Question

Treatment dose in treatment-control RNA-seq

0

Entering edit mode

JacobK • 0

@jacobk-9130

Last seen 9.5 years ago

Germany

Dear Bioconductor community,

I have a RNA-seq dataset consisting of 16 samples. Two different genotypes are expected to show differences with respect to a treatment (4x4 samples). Half of the mice have not been treated and half of them treated with an additive to the food. Because of the different amount the individual mice eat during the day the dose of the treatment per day and unit body weight varies widely. I know that it is possible to build a quantitative model so that the treatment is a real value and the treatment effect will be expressed relative to one unit of treatment dose. Then - if I am not mistaken - there cannot be groups treated-untreated anymore and there will be no log2FC between them. Most lab people like to have fold change values. My questions:

1. Is it possible to stick with the treated v. untreated groups here but get a clearer picture of the effect by using the dose as a contiuous covariate? Or phrased somewhat differently: Could the contiuous covariate be introduced only for the treated animals, or for all but equal to 0 for all untreated animals e.g. as a difference to the mean dose within the group (0 for all untreated and a real number for all the treated animals)?
2. Is there a standard way to decide whether to use a contiuous covariate or binning to generate a factor or no covariate at all? What measure could be used to justify this choice and the number of bins when bins are preferable?

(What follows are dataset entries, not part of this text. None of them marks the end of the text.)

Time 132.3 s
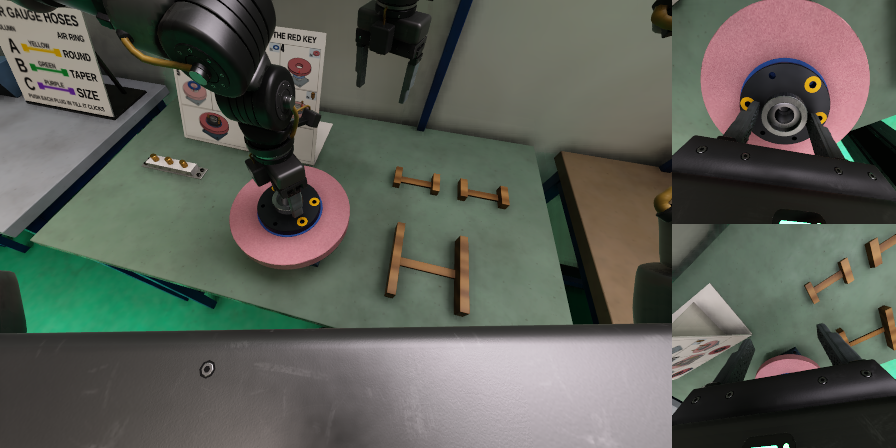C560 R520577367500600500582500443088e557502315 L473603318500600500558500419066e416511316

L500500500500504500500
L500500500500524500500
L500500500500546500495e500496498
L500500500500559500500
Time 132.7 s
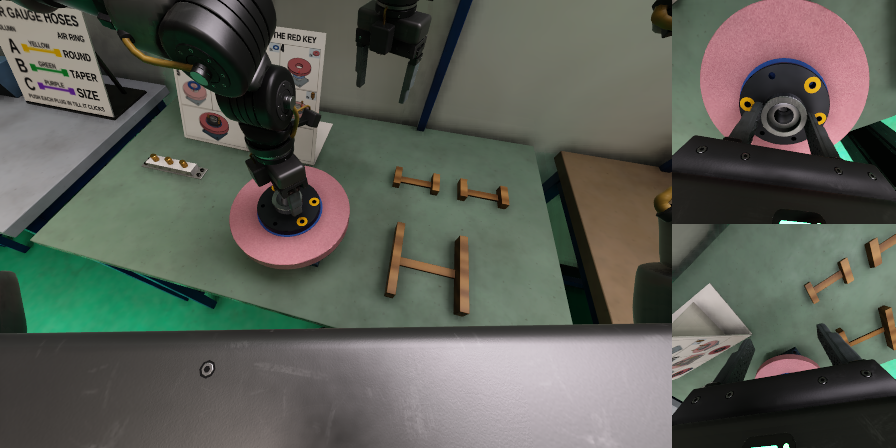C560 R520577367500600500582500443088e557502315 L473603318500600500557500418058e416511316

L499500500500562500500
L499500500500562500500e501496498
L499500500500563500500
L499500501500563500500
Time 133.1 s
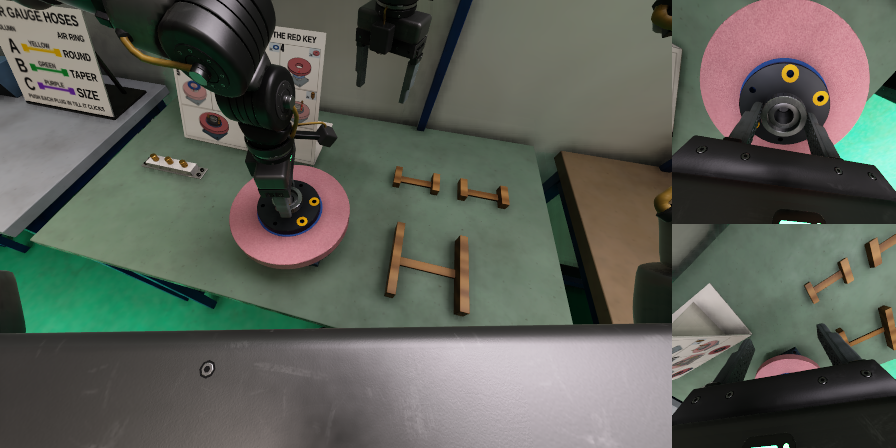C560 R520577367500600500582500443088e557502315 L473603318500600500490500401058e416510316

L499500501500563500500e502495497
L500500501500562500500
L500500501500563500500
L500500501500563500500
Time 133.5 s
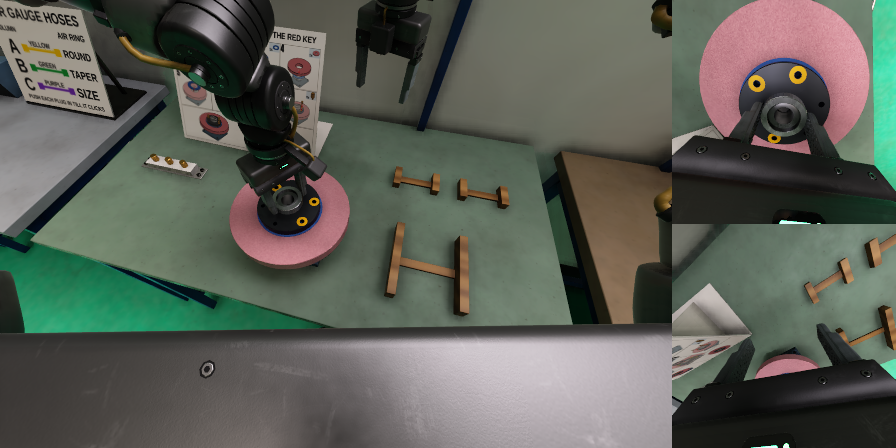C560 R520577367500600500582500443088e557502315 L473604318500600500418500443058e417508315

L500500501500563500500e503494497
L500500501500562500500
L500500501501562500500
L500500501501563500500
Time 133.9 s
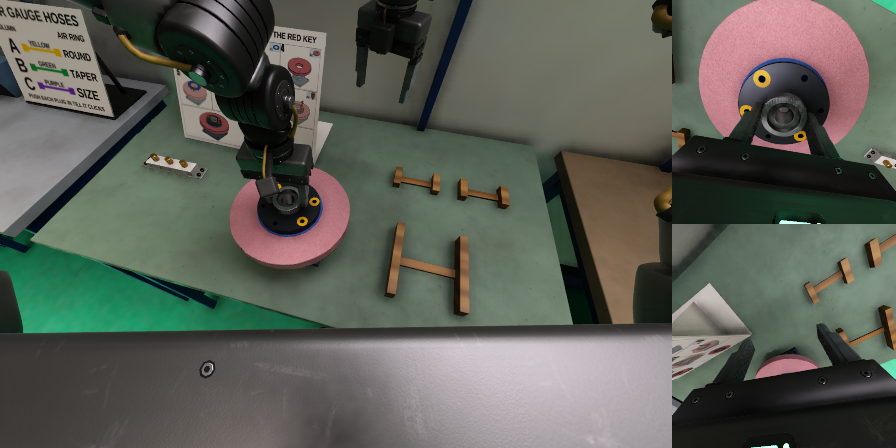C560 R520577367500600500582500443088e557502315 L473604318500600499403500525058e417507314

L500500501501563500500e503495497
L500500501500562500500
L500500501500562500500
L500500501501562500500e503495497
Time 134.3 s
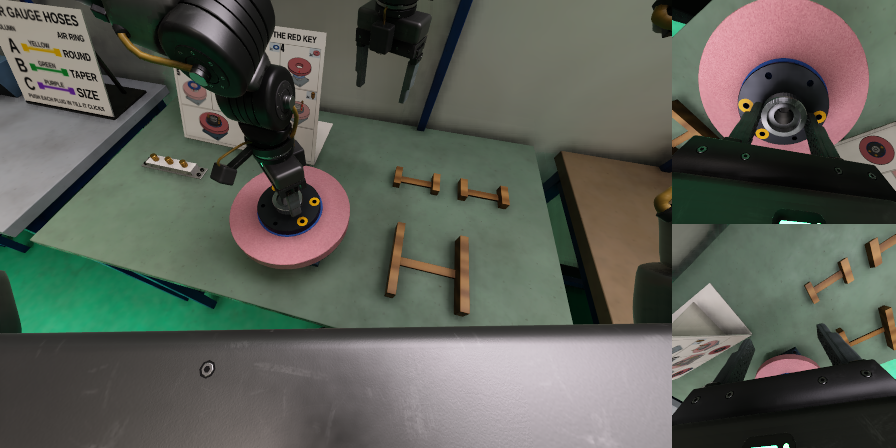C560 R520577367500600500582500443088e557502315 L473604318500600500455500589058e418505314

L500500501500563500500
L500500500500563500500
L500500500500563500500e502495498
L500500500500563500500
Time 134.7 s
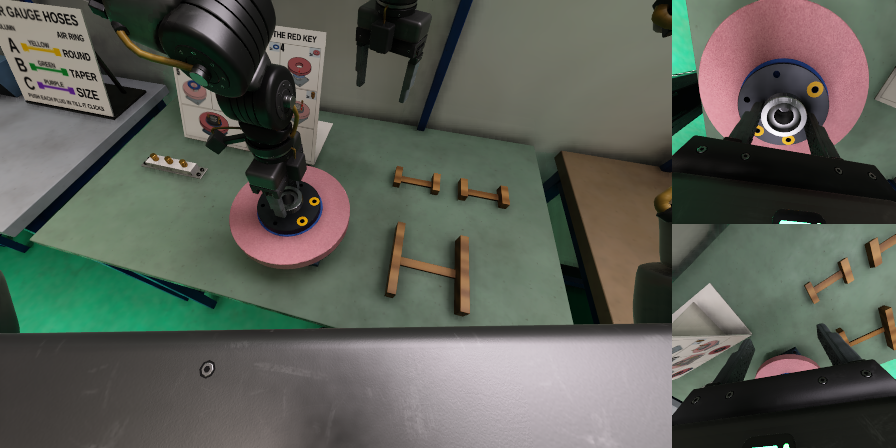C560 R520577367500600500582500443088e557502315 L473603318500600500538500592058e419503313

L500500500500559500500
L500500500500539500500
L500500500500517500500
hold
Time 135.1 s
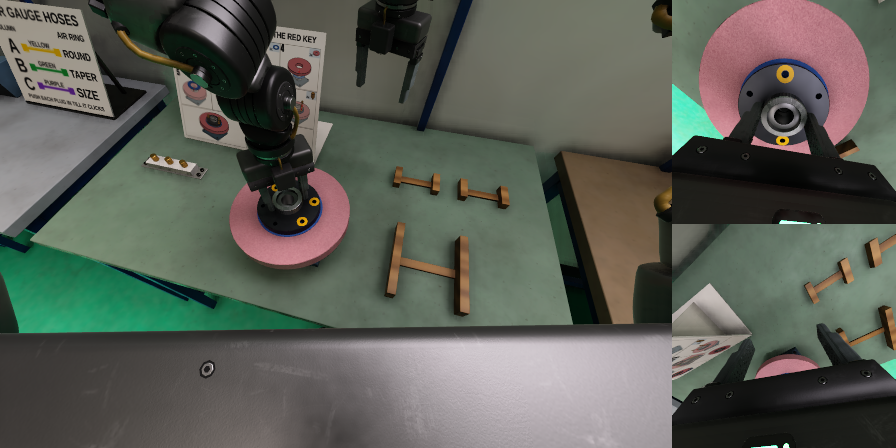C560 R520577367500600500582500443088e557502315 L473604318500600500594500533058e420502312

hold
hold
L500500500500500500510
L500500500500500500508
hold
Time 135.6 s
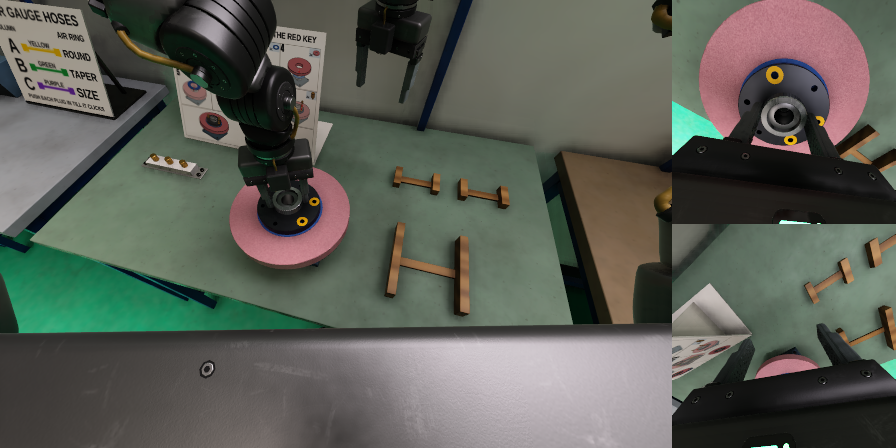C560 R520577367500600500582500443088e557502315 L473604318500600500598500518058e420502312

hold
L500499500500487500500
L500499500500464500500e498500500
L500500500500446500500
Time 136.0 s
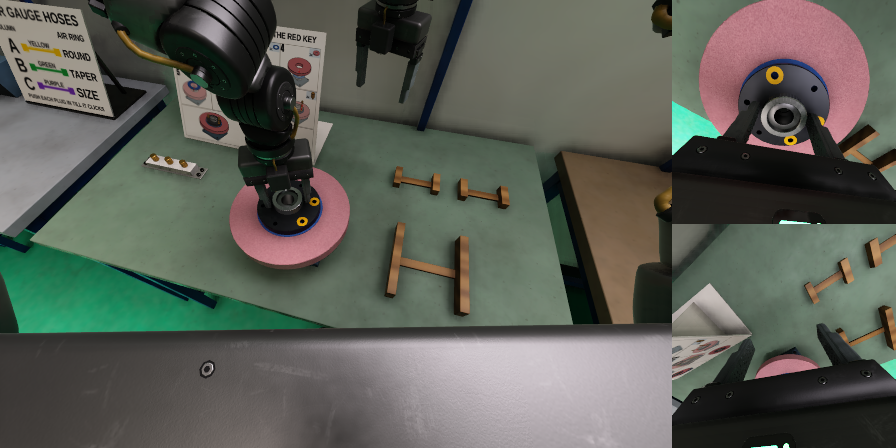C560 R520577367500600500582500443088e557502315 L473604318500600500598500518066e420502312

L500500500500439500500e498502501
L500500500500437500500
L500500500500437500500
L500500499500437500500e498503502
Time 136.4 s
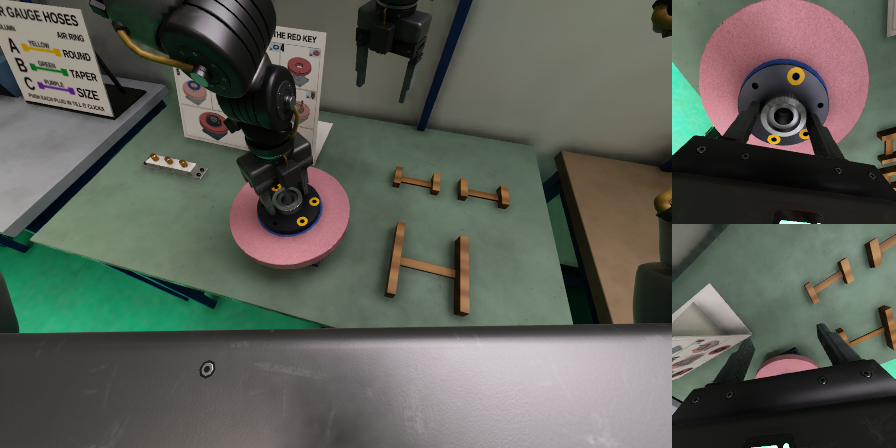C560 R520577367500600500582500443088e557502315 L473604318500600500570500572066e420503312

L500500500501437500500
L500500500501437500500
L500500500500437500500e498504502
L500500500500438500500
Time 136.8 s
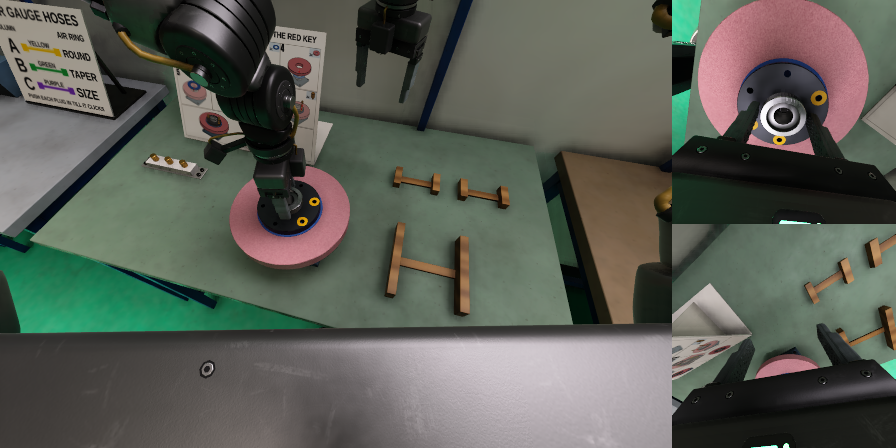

Any comments on the approach in general and how to actually analyze this design in DESeq2 or edgeR are most welcome. Thanks for your support and keep up the fantastic work,

Jacob.

deseq2 edger dose rna-seq • 1.9k views

ADD COMMENT • link updated 9.5 years ago by Aaron Lun ★ 28k • written 9.5 years ago by JacobK • 0

score 1 · Answer 1 · 2015-11-08

For starters, does the dose actually have any effect? Have a look at a MDS/PCA plot and see if the treated mice are segregating according to the dosage. It may be that, past a certain point, the effect on expression is invariant to the actual dosage. If that's the case, then you can just use a simple one-way layout.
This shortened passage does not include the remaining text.